Nanoflower-like BiOBr/TiO2 p-n heterojunction composites for enhanced photodegradation of formaldehyde and dyes

Abstract

A nanoflower-like BiOBr/TiO 2 p-n heterojunction photocatalyst was constructed and the possible photocatalytic mechanism was proposed. The construction of BiOBr/TiO 2 p-n heterojunction can significantly enhance the degradation of methyl orange (MO) and gaseous formaldehyde (HCHO) by photocatalysts. • A efficient nanoflower-like p-n heterojunction photocatalyst BiOBr/TiO 2 was prepared by simple solution coprecipitation. • This catalyst has enhanced photocatalytic degradation of dyes and formaldehyde. • P-n heterojunction effectively separates photogenerated carriers of BiOBr, hindering recombination of electrons and holes. The fabrication of p-n heterojunction is a smart strategy to improve the photocatalytic activity, because p-n junction can effectively promote the separation of photogenerated charges and improve the photocatalytic performance. Herein, a low cost nanoflower-like p-n heterojunction photocatalyst BiOBr/TiO 2 (abbreviated as BT-x) was prepared by simple solution coprecipitation method.
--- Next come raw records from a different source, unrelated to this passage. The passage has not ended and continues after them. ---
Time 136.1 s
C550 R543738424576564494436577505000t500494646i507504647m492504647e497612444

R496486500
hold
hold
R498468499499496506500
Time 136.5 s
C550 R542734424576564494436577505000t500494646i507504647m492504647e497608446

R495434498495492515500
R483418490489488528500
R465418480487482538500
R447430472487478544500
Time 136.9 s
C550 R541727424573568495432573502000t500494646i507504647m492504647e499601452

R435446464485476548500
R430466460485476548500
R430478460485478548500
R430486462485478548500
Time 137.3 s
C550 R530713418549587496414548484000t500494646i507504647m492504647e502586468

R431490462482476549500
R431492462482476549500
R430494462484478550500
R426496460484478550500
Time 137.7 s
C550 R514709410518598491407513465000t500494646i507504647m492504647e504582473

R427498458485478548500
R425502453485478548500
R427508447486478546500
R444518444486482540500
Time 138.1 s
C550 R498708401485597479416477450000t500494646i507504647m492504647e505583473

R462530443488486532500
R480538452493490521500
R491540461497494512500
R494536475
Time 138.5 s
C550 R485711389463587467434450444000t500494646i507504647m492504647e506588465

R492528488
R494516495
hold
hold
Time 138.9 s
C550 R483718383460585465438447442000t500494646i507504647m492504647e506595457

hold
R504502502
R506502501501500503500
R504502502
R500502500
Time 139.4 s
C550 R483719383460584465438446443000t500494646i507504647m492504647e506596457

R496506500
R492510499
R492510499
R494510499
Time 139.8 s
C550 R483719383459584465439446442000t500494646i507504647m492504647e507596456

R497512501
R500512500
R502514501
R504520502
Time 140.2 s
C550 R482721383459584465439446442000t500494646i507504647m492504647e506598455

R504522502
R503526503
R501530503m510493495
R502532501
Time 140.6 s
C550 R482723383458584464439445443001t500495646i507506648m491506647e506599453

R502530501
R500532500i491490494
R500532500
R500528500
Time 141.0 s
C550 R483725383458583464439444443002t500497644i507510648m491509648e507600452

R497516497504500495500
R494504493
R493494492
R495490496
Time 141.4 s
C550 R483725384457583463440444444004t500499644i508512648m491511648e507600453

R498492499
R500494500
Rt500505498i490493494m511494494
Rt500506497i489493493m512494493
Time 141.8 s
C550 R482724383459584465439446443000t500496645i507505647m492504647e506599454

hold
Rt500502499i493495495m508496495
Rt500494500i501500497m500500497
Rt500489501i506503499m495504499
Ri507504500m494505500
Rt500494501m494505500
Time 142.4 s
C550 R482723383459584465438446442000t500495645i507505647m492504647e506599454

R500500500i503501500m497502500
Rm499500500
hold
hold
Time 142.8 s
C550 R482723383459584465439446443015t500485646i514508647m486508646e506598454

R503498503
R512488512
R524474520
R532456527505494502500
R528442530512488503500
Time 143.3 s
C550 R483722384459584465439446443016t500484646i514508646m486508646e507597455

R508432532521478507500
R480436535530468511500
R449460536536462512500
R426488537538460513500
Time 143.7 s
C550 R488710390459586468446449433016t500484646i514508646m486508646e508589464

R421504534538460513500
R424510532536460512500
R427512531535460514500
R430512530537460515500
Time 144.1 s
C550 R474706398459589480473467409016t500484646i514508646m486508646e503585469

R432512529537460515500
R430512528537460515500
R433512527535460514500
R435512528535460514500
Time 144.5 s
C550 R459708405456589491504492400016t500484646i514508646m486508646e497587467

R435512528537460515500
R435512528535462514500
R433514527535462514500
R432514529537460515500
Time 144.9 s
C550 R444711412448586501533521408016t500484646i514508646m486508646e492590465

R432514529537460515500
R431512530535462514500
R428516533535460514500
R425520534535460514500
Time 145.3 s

Under visible light, BiOBr/TiO 2 p-n heterojunction photocatalyst showed enhanced photocatalytic activity in the degradation of Methyl Orange (MO) and gaseous formaldehyde (HCHO). The degradation rates of MO and HCHO by optimized composite BT-0.6 were 97% and 60% respectively. The p-type BiOBr with narrow band gap can effectively improve the visible light absorption, and its p-n heterojunction with TiO 2 can significantly improve the separation efficiency and transfer rate of photogenerated electron hole pairs. Meanwhile, multi-dimensional nanoflower structure is not only conducive to light reflection and improve light utilization, but also can expose more catalytic active sites. This p-n heterojunction composite material can be used as a new and promising catalyst for environmental applications.